ナノテクは共通基盤技術であるから非常に広く、それぞれ既存の分野に対して適用されている。カーボンナノチューブは16年前に発見されて以来、物理分野を中心に膨大な研究開発がされてきた。一方で、カーボンファイバー(炭素繊維)の歴史は100年ある。どこからナノチューブで、どこからファイバーと言うのかは様々で、ナノチューブは再発見だと言う人もいる。今は、原子から上がってきたナノチューブ研究と、バルクから下がってきたファイバー研究がちょうど出会っている時期だと思う。また、「ナノチューブ」は種々のユニークな物性を持つため多様な応用が期待されるが、多様な構造も取る。「ナノチューブ」という言葉が一つしか付いていないのが良くないが、ある種のポリマーだと思えばいい。CとHでできていればポリマーで、Hが入ってなければナノチューブぐらいのつもりでいた方がいいと思う。
(野田優さん)

ナノテクは必然と偶然の科学技術と考えている。
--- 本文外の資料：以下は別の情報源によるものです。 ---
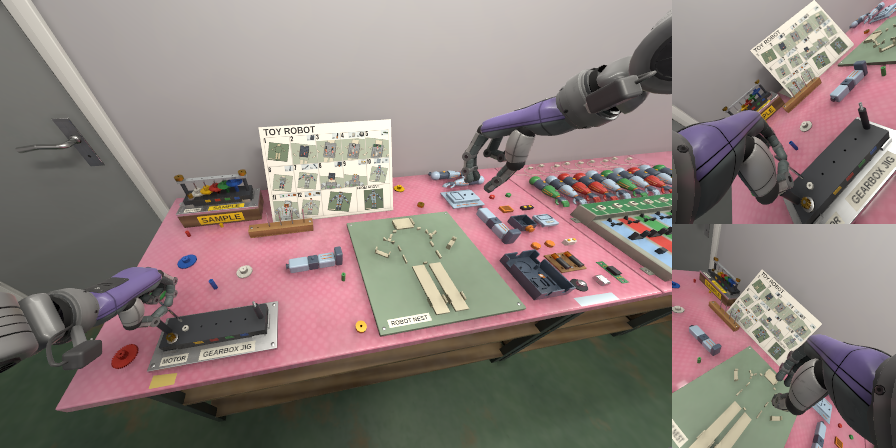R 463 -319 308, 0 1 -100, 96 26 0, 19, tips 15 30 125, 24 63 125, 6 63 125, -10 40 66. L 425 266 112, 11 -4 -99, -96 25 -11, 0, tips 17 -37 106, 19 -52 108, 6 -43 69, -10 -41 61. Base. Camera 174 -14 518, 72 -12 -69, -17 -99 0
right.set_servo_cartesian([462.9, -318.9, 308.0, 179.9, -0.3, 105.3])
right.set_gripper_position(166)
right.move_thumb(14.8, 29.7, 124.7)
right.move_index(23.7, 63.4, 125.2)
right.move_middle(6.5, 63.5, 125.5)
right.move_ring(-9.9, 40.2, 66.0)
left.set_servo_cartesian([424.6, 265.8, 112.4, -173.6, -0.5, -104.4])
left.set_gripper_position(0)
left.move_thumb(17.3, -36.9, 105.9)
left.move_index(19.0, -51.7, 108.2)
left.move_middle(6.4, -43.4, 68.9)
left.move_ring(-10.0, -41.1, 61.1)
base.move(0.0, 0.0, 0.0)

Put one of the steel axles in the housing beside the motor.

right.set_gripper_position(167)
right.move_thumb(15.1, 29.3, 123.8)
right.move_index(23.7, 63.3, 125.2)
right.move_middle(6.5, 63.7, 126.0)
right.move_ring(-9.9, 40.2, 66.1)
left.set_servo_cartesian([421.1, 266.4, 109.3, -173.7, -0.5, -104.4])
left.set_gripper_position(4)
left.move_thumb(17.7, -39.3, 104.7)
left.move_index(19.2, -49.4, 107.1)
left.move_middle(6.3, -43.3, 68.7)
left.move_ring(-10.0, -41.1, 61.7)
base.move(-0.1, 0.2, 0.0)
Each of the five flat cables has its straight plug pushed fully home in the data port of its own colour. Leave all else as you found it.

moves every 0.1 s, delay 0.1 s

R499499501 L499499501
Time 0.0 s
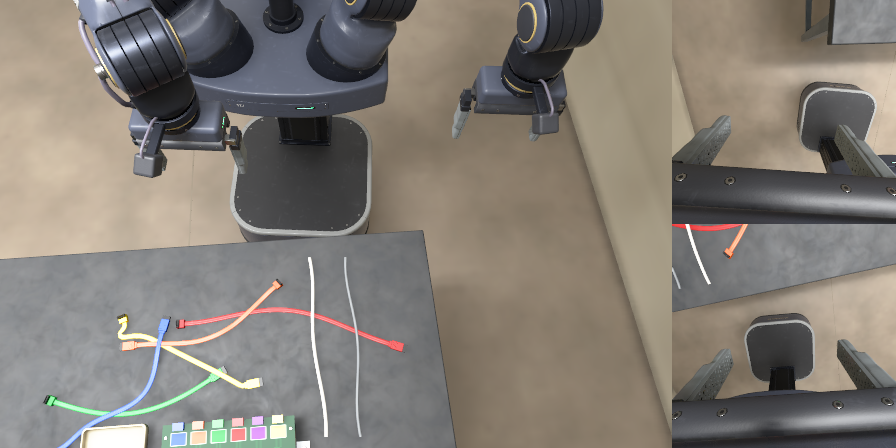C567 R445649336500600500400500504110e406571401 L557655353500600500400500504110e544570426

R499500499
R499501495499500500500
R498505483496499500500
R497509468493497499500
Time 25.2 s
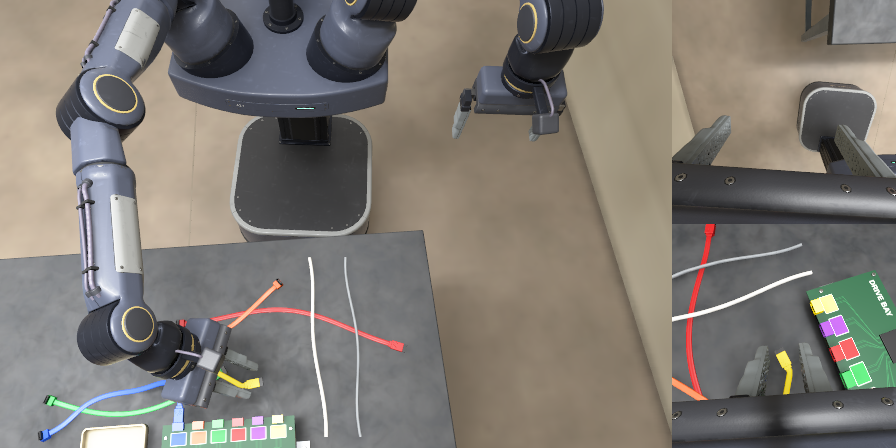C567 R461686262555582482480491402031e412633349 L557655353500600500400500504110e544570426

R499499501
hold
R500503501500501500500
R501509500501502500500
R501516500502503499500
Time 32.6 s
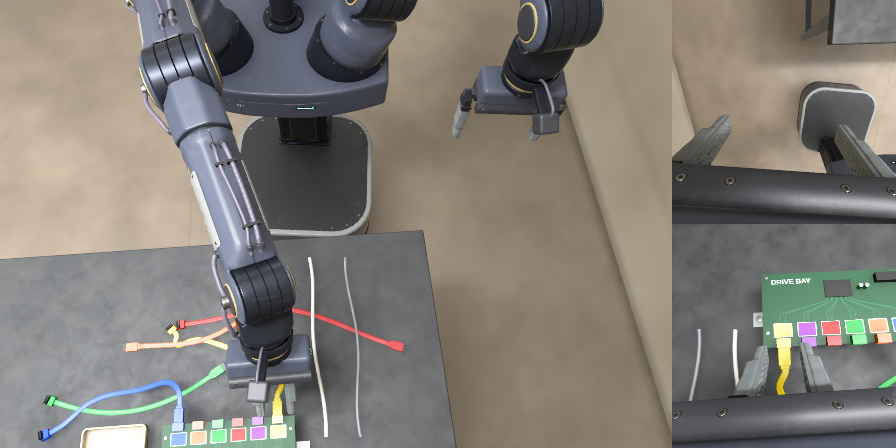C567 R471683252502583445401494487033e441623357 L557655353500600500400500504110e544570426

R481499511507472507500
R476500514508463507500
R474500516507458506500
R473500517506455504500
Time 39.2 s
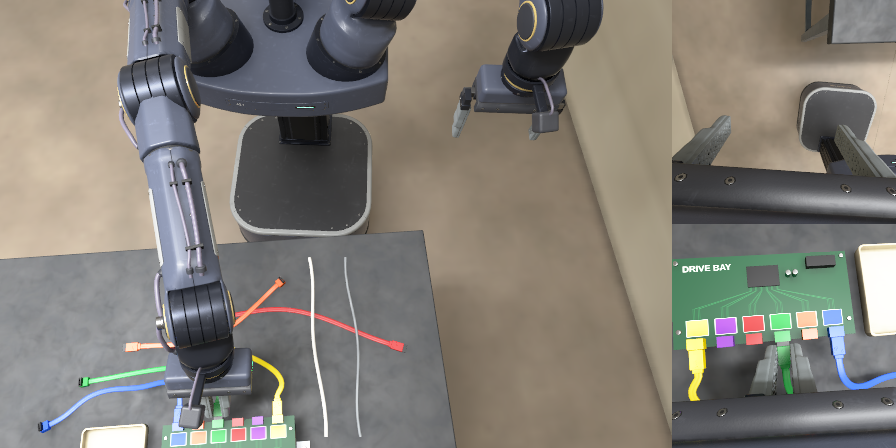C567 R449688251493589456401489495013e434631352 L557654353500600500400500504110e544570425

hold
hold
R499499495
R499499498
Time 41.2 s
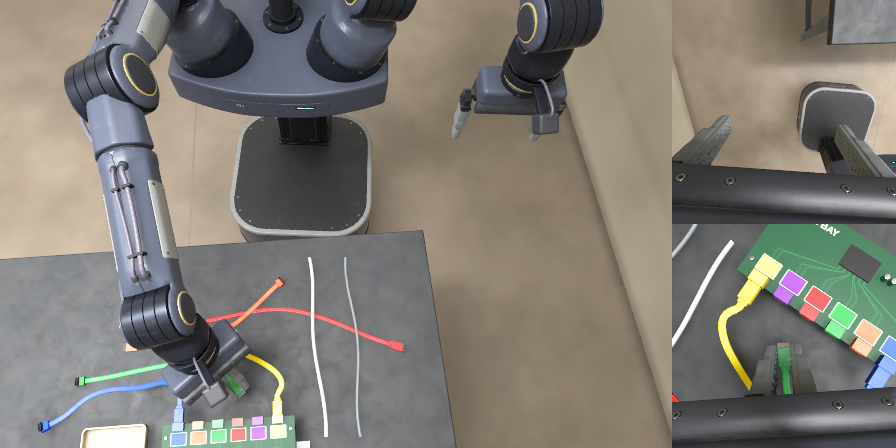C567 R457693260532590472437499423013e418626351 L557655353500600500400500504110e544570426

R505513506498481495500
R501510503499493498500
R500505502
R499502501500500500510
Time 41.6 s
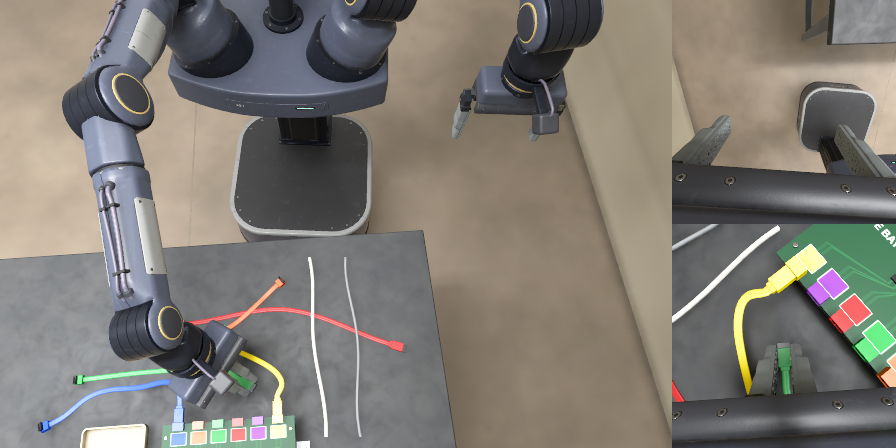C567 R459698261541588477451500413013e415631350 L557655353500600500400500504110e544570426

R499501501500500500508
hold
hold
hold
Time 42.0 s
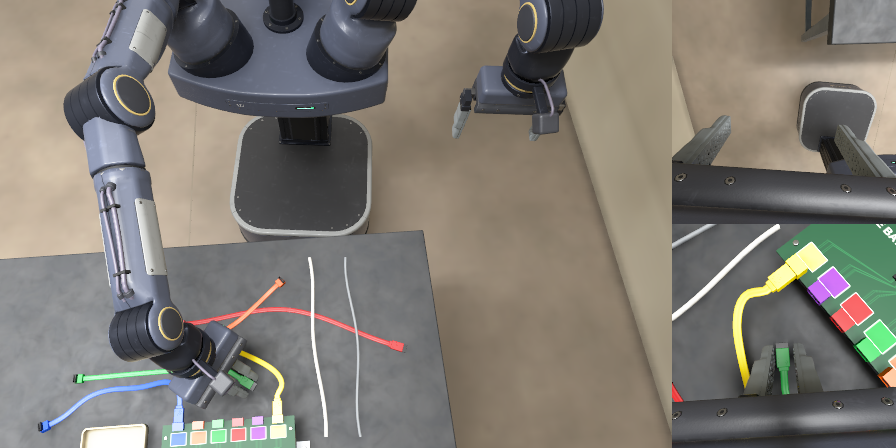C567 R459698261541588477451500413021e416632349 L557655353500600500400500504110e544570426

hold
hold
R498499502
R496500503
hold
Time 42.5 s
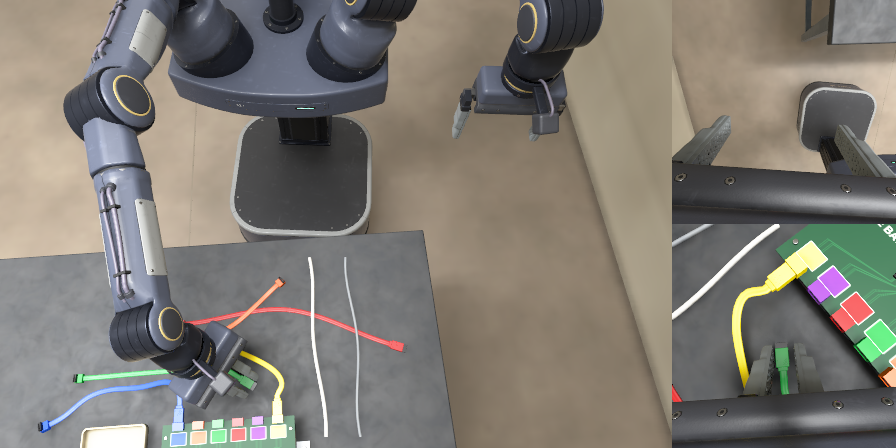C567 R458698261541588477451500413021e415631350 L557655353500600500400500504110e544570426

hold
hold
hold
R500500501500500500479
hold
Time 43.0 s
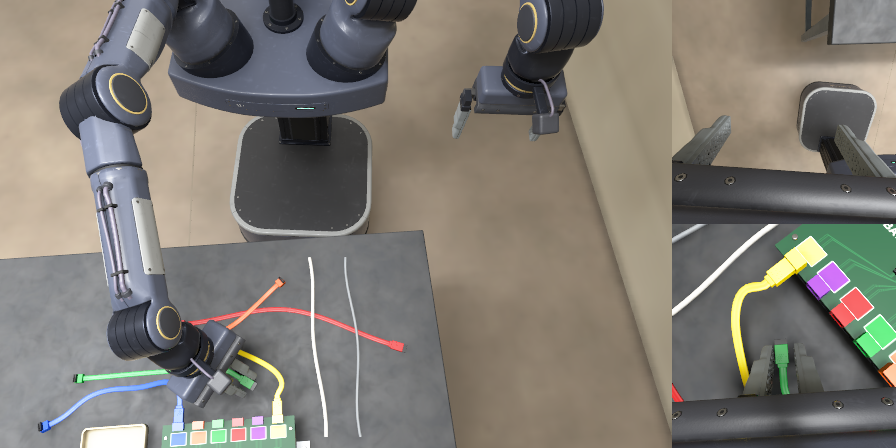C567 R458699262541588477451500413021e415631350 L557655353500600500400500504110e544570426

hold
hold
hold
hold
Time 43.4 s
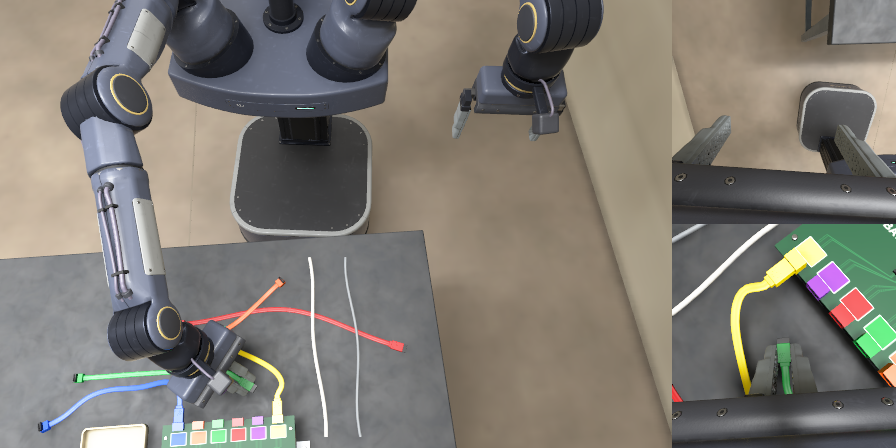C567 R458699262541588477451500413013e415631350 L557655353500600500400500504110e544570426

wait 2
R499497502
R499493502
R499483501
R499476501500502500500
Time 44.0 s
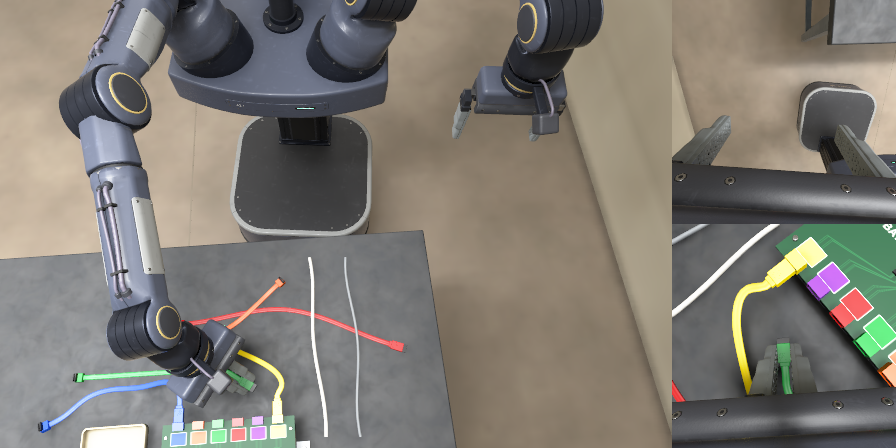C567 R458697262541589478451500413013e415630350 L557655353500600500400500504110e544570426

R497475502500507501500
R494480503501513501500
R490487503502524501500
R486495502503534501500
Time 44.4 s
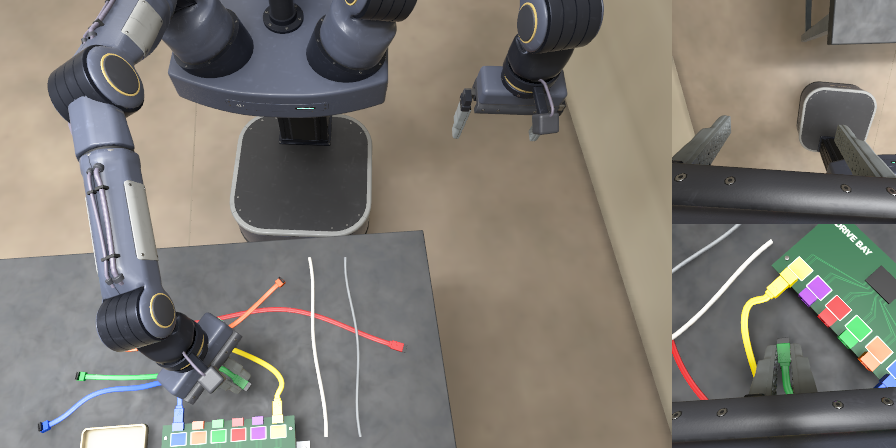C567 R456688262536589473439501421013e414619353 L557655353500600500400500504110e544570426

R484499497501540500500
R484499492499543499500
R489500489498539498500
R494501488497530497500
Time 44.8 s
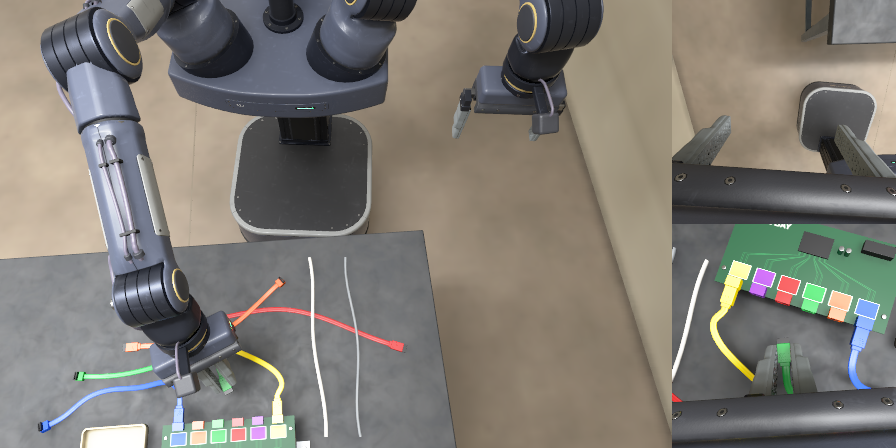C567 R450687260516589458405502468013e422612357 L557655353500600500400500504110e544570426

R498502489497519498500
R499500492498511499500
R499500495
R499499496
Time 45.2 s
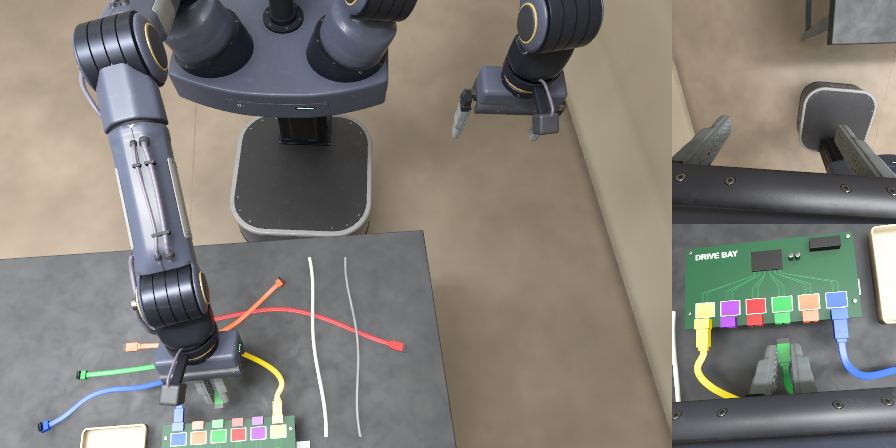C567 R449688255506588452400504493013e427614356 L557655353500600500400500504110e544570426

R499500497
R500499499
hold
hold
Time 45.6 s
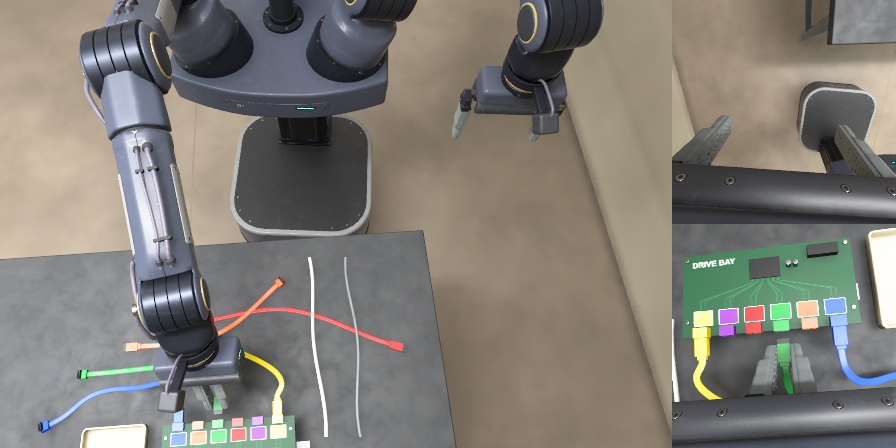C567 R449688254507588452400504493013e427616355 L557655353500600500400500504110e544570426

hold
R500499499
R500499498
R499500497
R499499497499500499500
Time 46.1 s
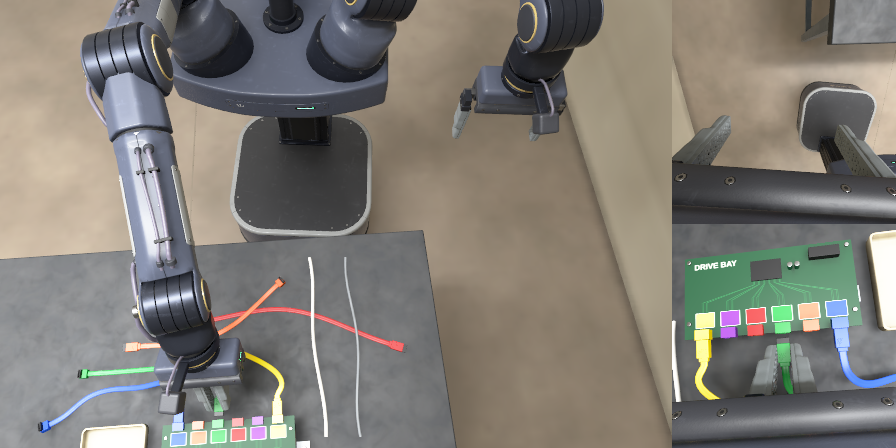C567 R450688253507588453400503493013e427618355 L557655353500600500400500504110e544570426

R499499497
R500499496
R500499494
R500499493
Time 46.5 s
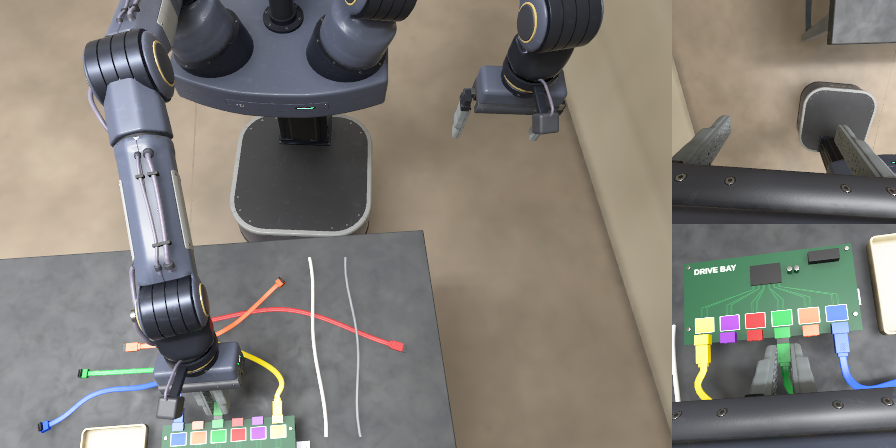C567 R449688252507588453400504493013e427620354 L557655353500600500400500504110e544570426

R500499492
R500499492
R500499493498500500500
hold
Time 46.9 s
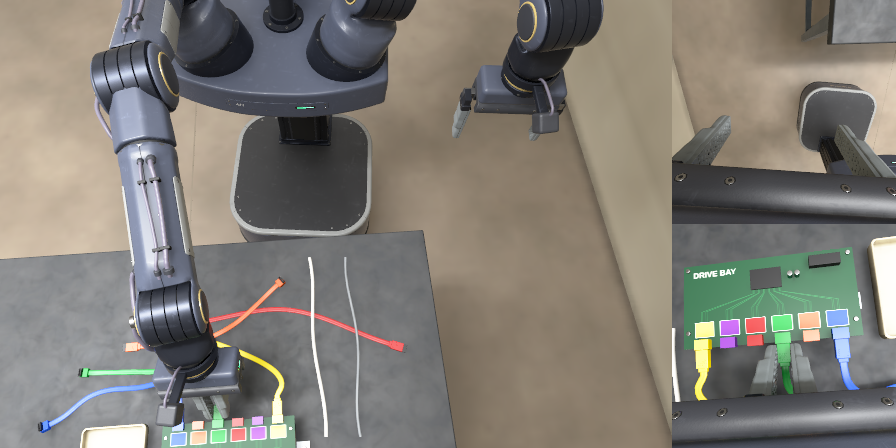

科学の世界では、ギリシャの時代の古代原子論から始まり、20世紀の飛躍的な科学技術の発展により、20世紀末には走査型顕微鏡により原子を操作できるようになった。科学技術はマクロの世界からミクロ、ナノの世界に流れにそって展開しているので、ナノテクは必然の方向に向かっているといえる。一方で、生命の起源のなぞは、今は未知であるが、この科学の分野にパラダイムが生まれ、展開し、コントロール次第ではナノテクと結びつく形でうまく発展するかもしれない。その意味で、偶然の科学技術でもある。ナノテクノロジーは学際的な学問であり、様々な分野の人たちがいろいろな形で進めていかなければならない。